These scripts are very minimal compared to the others in this repository. I have one copy of these scripts for each project I work on, since things like the Python environment are hardcoded. Some features I like about them: the job submission script saves a permanent record of every job I submit (commands used, job ID, etc), and this script is simple enough that you can just quickly write a few lines of Python to create any list of jobs to be submitted.
There are two scripts in here: start_jobs.py, is the one which you call to submit jobs and which internally calls sbatch ... job.sh. Then job.sh contains the code that is executed on the cluster. The same job.sh file can be used to run different commands since it runs exec $COMMAND, executing any command passed in with the environment variable COMMAND. This environment variable is set before submitting each job in start_jobs.py.

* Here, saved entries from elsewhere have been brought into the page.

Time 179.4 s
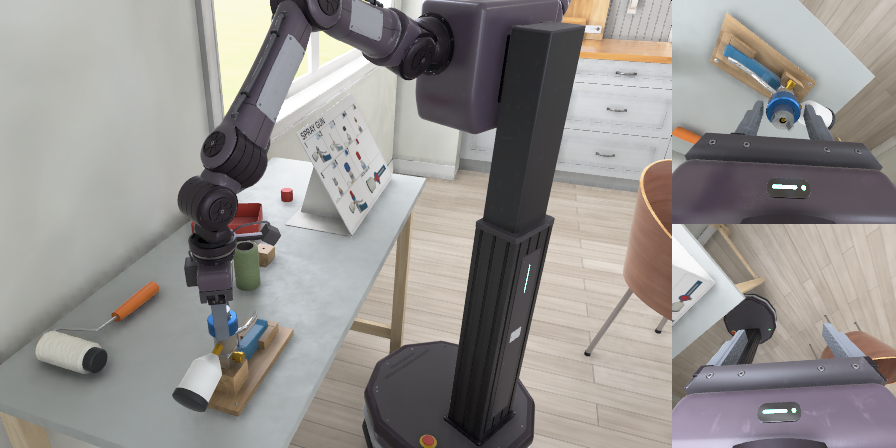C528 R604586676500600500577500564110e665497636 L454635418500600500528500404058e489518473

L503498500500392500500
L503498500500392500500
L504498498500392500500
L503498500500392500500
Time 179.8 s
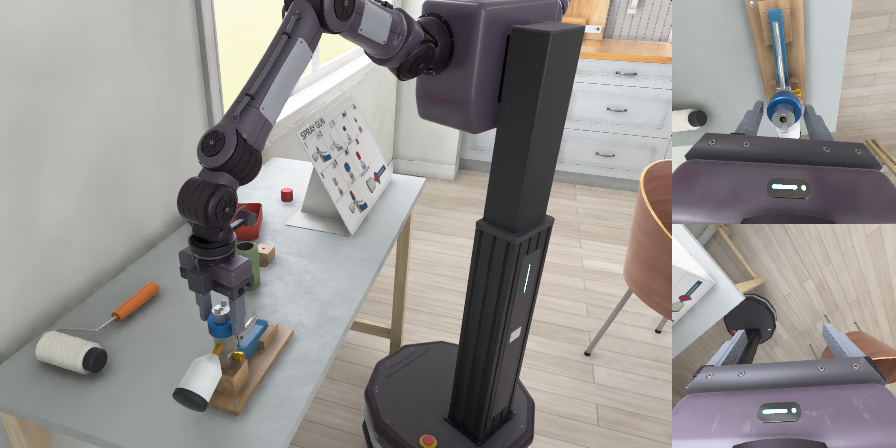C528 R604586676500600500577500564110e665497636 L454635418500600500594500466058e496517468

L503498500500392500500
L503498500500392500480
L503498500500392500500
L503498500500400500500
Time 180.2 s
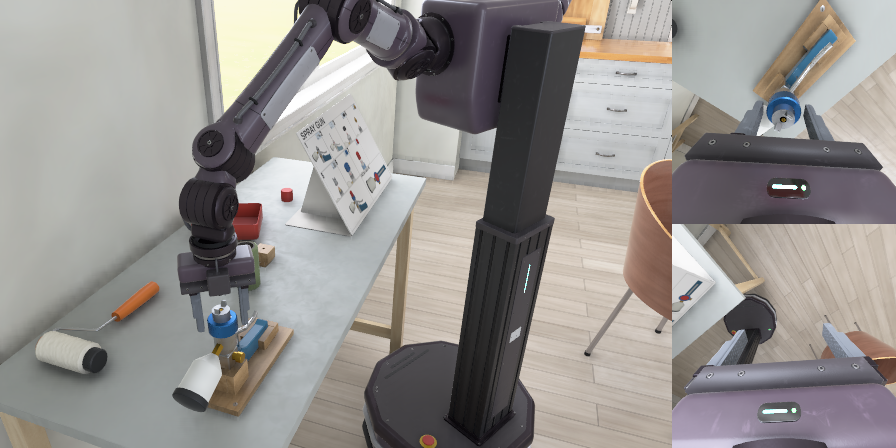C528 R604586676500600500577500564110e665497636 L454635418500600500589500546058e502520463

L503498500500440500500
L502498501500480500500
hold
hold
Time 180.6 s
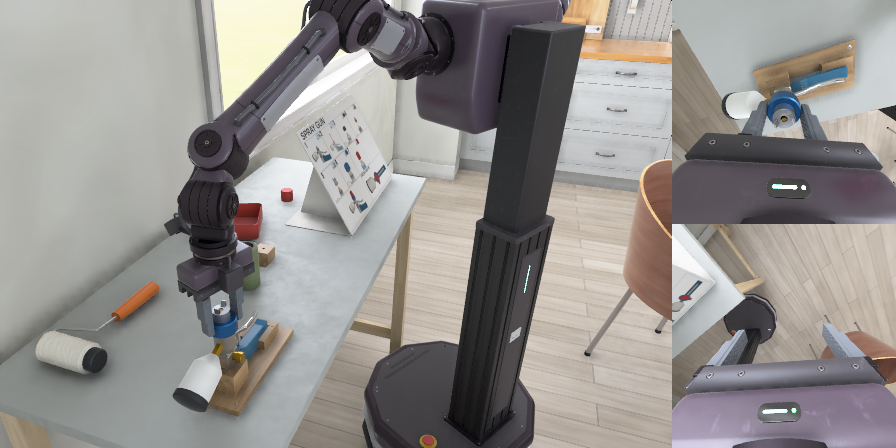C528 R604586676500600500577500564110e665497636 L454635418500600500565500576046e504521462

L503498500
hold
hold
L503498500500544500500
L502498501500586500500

In my ~/.bashrc file I have the line export SCRATCH="/ubc/cs/research/plai-scratch/wsgh", which sets an environment variable to point to my directory in plai-scratch. start_jobs.py is configured to save logs inside a subdirectory of this ($SCRATCH/slurm-outputs), using this environment variable, and so for this to work I recommend adding a similar line in your ~/.bashrc. Once you have added it to your ~/.bashrc and run source ~/.bashrc, you will then need to make the subdirectory by running mkdir $SCRATCH/slurm-outputs.
Some of our codebases which log to wandb.ai/ use the environment variables WANDB_ENTITY and WANDB_PROJECT internally to find where to log to. These are hardcoded inside job.sh, so modify these to your own wandb username/teamname and desired project name.

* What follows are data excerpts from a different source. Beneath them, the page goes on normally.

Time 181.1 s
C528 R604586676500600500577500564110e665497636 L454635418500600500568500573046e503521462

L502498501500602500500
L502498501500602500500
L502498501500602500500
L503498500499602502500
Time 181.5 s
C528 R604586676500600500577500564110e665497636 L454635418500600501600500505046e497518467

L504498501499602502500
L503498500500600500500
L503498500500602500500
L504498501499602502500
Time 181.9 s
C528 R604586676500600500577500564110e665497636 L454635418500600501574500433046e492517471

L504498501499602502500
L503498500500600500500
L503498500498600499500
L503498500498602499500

There is a line in job.sh to activate a Python environment. Edit this line to whatever command you use to start your Python environment. Similarly, the line after that goes to whichever directory my codebase for the project lives in. Edit this as well.

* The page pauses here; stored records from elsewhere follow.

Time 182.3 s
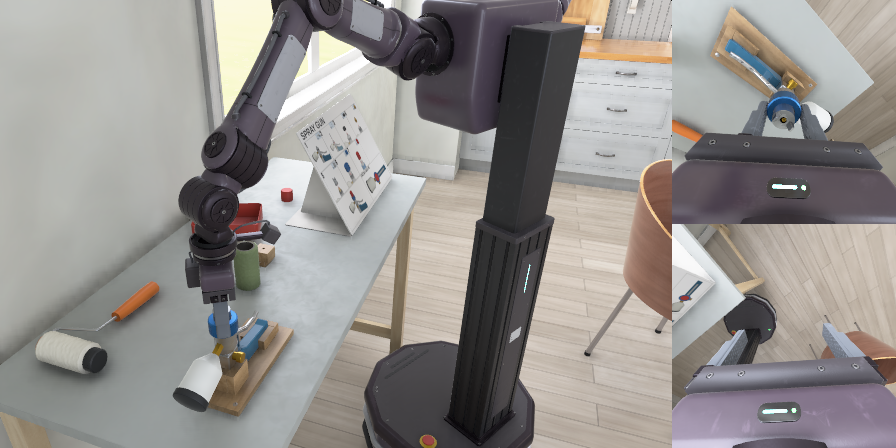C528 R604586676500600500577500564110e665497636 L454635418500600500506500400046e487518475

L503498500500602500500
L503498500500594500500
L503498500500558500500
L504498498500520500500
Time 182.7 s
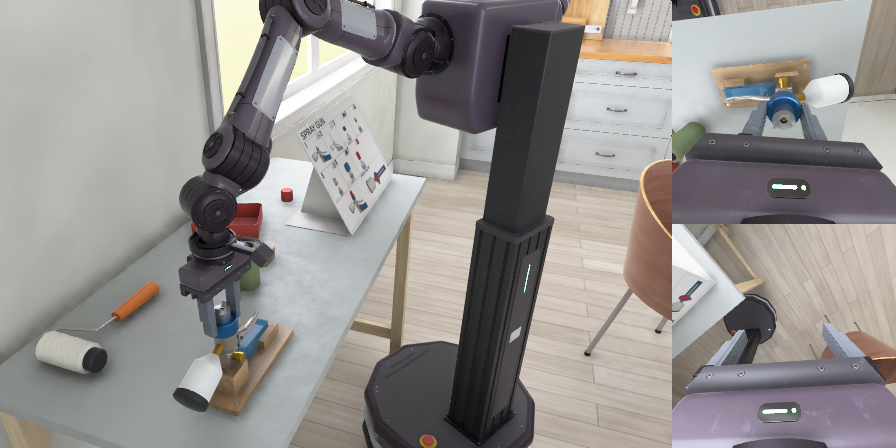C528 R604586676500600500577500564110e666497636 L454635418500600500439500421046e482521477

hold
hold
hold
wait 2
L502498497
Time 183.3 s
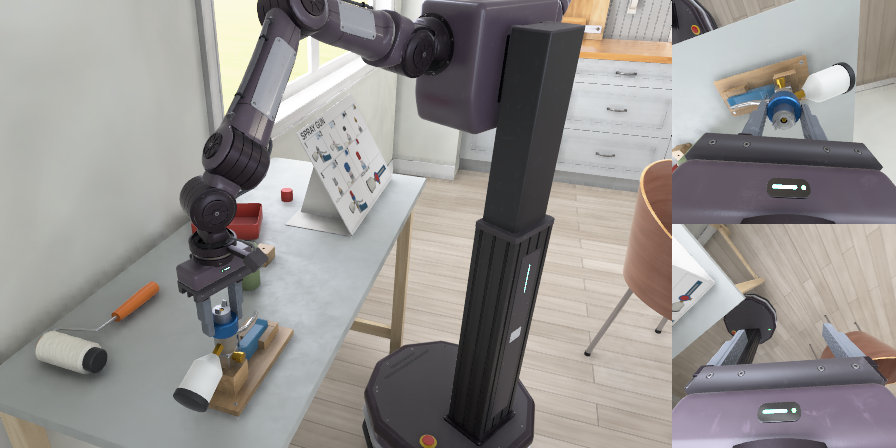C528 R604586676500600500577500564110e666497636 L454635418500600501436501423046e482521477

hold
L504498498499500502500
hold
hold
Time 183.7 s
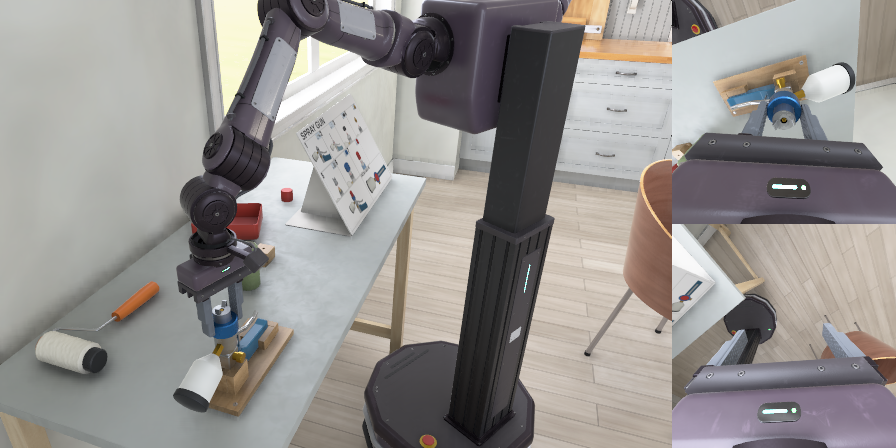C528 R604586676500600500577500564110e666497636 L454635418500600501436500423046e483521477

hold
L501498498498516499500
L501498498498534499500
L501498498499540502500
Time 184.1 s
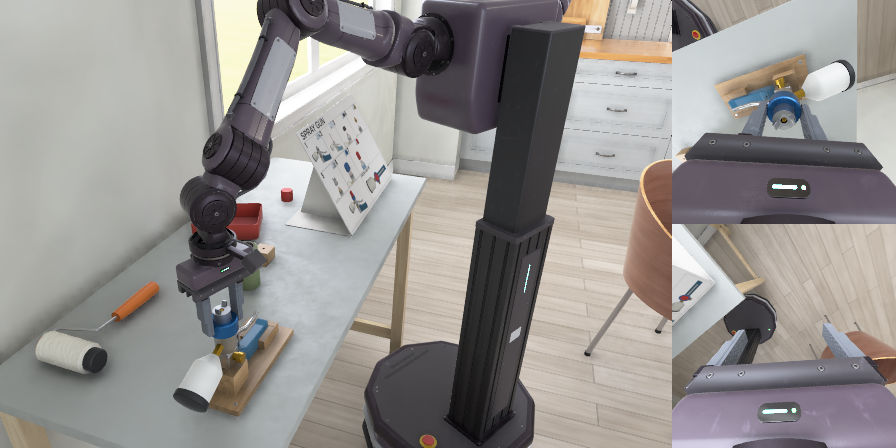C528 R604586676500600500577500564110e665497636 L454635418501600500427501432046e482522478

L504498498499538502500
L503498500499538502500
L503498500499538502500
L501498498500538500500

These scripts as given are for the PLAI cluster, to be submitted on borg, since the sbatch command inside start_jobs.py is given -p plai as an argument. You should change this to -p ubcml-rti to run on the UBC ML cluster, and to something like --account=rrg-kevinlb for Compute Canada.
Inside start_jobs.py, the commands list defines which jobs will be started. It is a list of tuples. Each tuple describes a single job to start. You will want to change the first item in each tuple, the job name (which will show whenever you call squeue -u $USER to check on your running jobs). The second item is the number of GPUs that the job will use, currently set to 1. The third item in each tuple is the number of hours that the job should run for. The fourth item is the command itself that should be run, e.g. python train.py ... . Modify all of these to whatever parameters you desire.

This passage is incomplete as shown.